Schools should have accurate, location-specific enhanced 911 (E911) systems on campus. Regardless of any legal liability or regulatory reasons that may compel these systems, safety concerns are more than enough to justify them. Now, with the availability of IP-enabled telephone networks, education institutions are on the cusp of a revolution in the way campus E911 programs are managed.

Colleges and universities, with sprawling campuses and many on- and off-campus buildings networked back through the primary PBX switch, present particular challenges for 911 systems. Often, the remote sites need to route to a public safety answering point (PSAP) other than the main PSAP, compounding the difficulty of determining the exact location of an emergency caller.

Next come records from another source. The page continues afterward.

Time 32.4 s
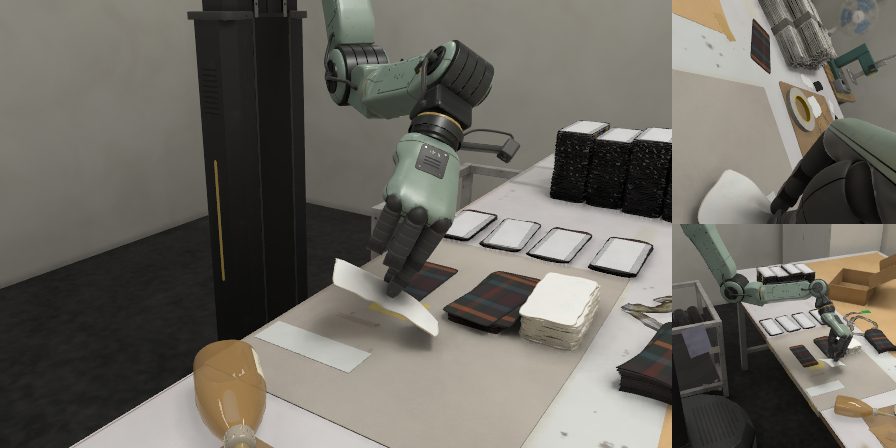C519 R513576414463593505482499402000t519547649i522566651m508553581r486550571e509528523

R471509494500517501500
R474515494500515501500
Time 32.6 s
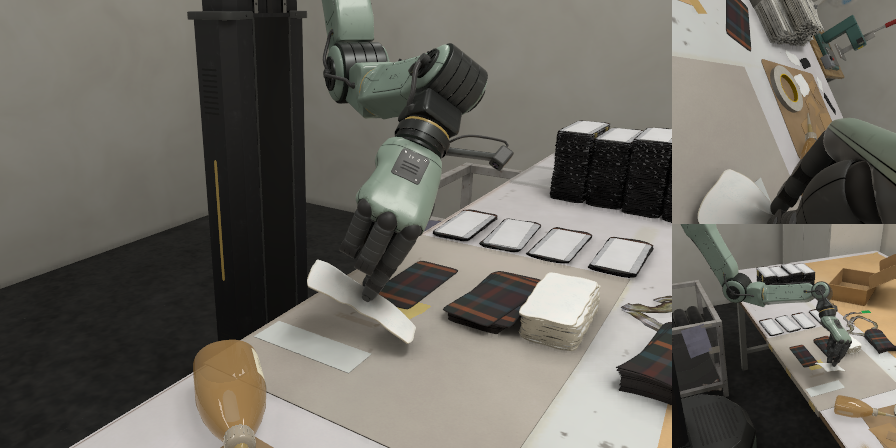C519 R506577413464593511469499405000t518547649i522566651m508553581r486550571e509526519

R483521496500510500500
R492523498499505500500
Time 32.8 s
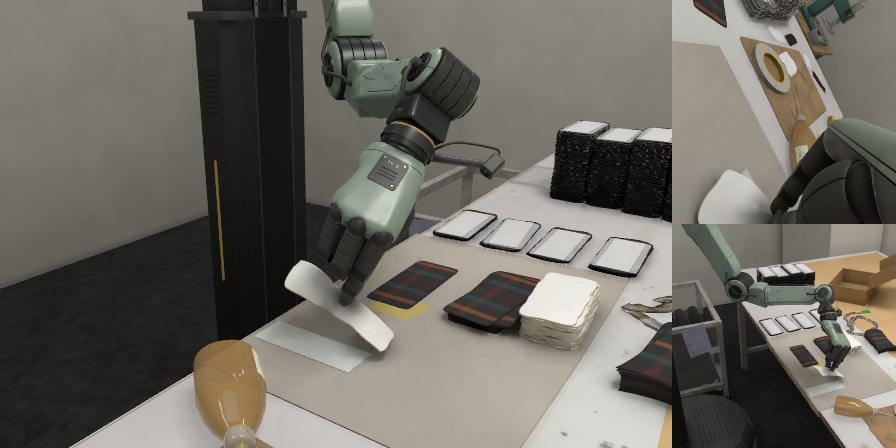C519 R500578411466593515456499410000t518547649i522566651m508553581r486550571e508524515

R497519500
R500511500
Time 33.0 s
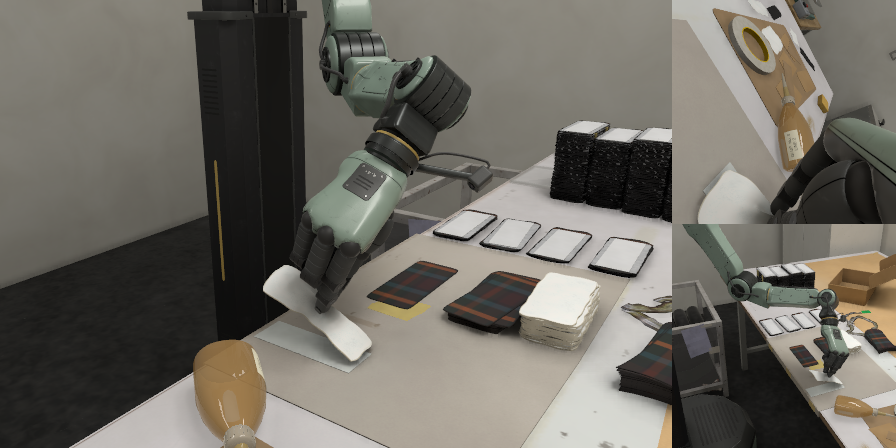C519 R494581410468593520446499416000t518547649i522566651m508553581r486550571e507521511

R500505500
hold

Network administrators know that IP-enabled voice systems have brought many converged network benefits to colleges and universities. However, they have added another level of complexity for campuses that are managing or planning a holistic E911 program for campus phones.

The evolution of IP telephony can make campus E911 programs much more dynamic and accurate. But at the same time, the programs require additional knowledge and management capabilities, especially if station information being compiled is coming from a traditional multi-line PBX system and an IP call manager.

The configuration of the environment will determine the design and installation of an E911 solution. For example, is the configuration a fully enclosed VoIP environment, or is it a hybrid environment using both VoIP and traditional telephones? Communications professionals will need to determine, for instance, how discovery and management of the hard/soft phone and its location within the enterprise are mapped and reported within the system. Procedures need to be established for the private switch/automatic location identification (PS/ALI) database upload to regional E911 data services centers. Assurances of proper call routing of a 911 call are needed, with callback capability to the desktop.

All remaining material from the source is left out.